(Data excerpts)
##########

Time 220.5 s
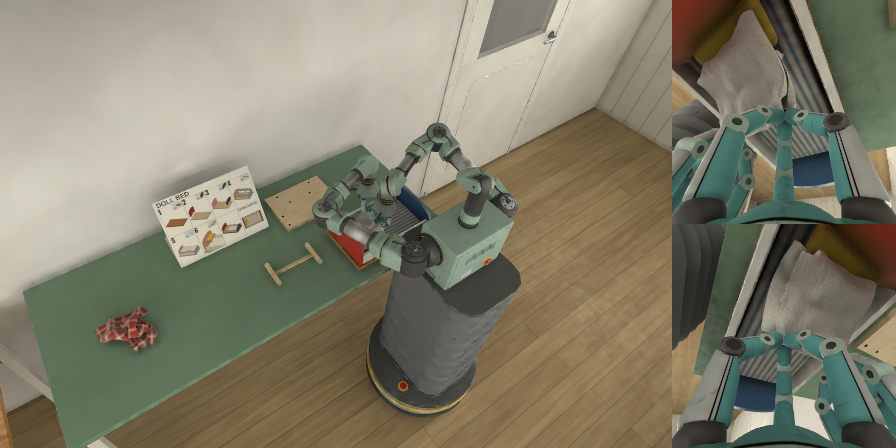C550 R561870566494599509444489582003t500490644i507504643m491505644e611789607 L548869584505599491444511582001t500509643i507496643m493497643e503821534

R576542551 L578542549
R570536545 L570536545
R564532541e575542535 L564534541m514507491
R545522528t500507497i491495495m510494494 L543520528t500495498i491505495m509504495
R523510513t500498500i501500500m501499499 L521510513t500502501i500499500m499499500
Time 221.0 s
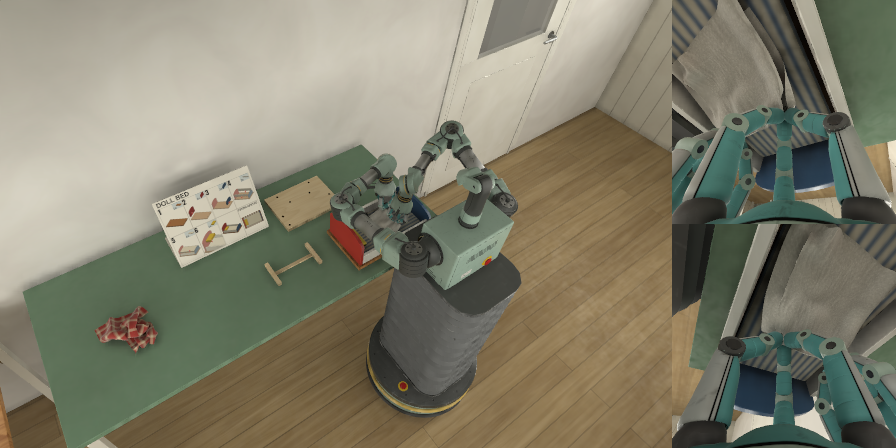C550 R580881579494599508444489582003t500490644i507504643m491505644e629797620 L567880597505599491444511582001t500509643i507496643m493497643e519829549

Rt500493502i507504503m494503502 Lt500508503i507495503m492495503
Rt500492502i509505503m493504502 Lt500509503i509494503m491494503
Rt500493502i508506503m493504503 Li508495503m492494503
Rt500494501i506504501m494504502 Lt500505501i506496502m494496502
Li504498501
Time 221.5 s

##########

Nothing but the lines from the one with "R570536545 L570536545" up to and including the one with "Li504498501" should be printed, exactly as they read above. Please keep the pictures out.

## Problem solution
R570536545 L570536545
R564532541e575542535 L564534541m514507491
R545522528t500507497i491495495m510494494 L543520528t500495498i491505495m509504495
R523510513t500498500i501500500m501499499 L521510513t500502501i500499500m499499500
Time 221.0 s
C550 R580881579494599508444489582003t500490644i507504643m491505644e629797620 L567880597505599491444511582001t500509643i507496643m493497643e519829549

Rt500493502i507504503m494503502 Lt500508503i507495503m492495503
Rt500492502i509505503m493504502 Lt500509503i509494503m491494503
Rt500493502i508506503m493504503 Li508495503m492494503
Rt500494501i506504501m494504502 Lt500505501i506496502m494496502
Li504498501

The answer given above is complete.